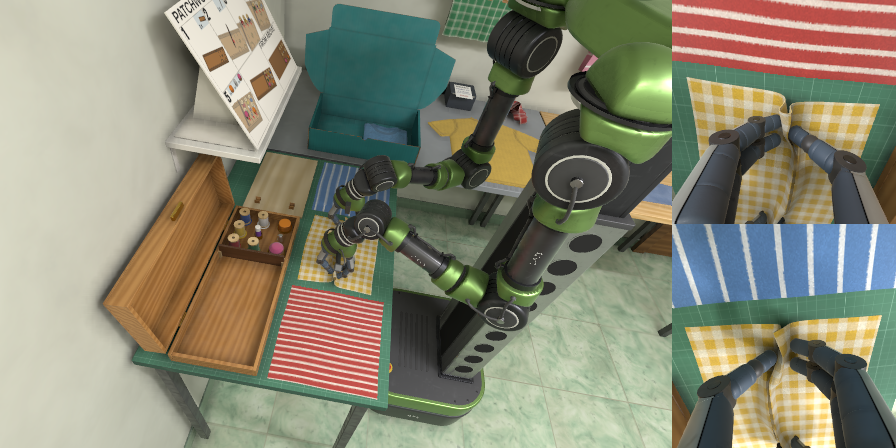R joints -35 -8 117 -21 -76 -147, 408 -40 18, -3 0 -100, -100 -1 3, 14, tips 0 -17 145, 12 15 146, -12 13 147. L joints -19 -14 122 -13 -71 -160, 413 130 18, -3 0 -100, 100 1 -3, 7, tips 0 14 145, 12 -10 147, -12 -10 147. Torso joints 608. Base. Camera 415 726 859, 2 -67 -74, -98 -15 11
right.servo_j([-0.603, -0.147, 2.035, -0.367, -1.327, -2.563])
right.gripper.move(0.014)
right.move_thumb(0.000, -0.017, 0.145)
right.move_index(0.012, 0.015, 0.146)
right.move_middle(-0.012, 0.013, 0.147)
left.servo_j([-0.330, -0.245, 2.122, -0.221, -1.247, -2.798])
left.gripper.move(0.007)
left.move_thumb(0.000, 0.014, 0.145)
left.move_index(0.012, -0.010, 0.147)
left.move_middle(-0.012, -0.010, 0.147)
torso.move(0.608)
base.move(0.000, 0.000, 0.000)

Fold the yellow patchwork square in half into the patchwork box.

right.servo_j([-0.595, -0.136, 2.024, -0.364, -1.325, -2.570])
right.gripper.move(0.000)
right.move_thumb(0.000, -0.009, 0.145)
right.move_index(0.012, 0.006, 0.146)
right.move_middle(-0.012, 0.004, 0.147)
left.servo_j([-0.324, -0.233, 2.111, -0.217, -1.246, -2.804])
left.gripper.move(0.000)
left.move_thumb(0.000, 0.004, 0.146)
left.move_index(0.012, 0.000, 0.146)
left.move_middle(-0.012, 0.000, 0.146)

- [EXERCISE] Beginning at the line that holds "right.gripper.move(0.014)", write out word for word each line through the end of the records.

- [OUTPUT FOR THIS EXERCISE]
right.gripper.move(0.014)
right.move_thumb(0.000, -0.017, 0.145)
right.move_index(0.012, 0.015, 0.146)
right.move_middle(-0.012, 0.013, 0.147)
left.servo_j([-0.330, -0.245, 2.122, -0.221, -1.247, -2.798])
left.gripper.move(0.007)
left.move_thumb(0.000, 0.014, 0.145)
left.move_index(0.012, -0.010, 0.147)
left.move_middle(-0.012, -0.010, 0.147)
torso.move(0.608)
base.move(0.000, 0.000, 0.000)

Fold the yellow patchwork square in half into the patchwork box.

right.servo_j([-0.595, -0.136, 2.024, -0.364, -1.325, -2.570])
right.gripper.move(0.000)
right.move_thumb(0.000, -0.009, 0.145)
right.move_index(0.012, 0.006, 0.146)
right.move_middle(-0.012, 0.004, 0.147)
left.servo_j([-0.324, -0.233, 2.111, -0.217, -1.246, -2.804])
left.gripper.move(0.000)
left.move_thumb(0.000, 0.004, 0.146)
left.move_index(0.012, 0.000, 0.146)
left.move_middle(-0.012, 0.000, 0.146)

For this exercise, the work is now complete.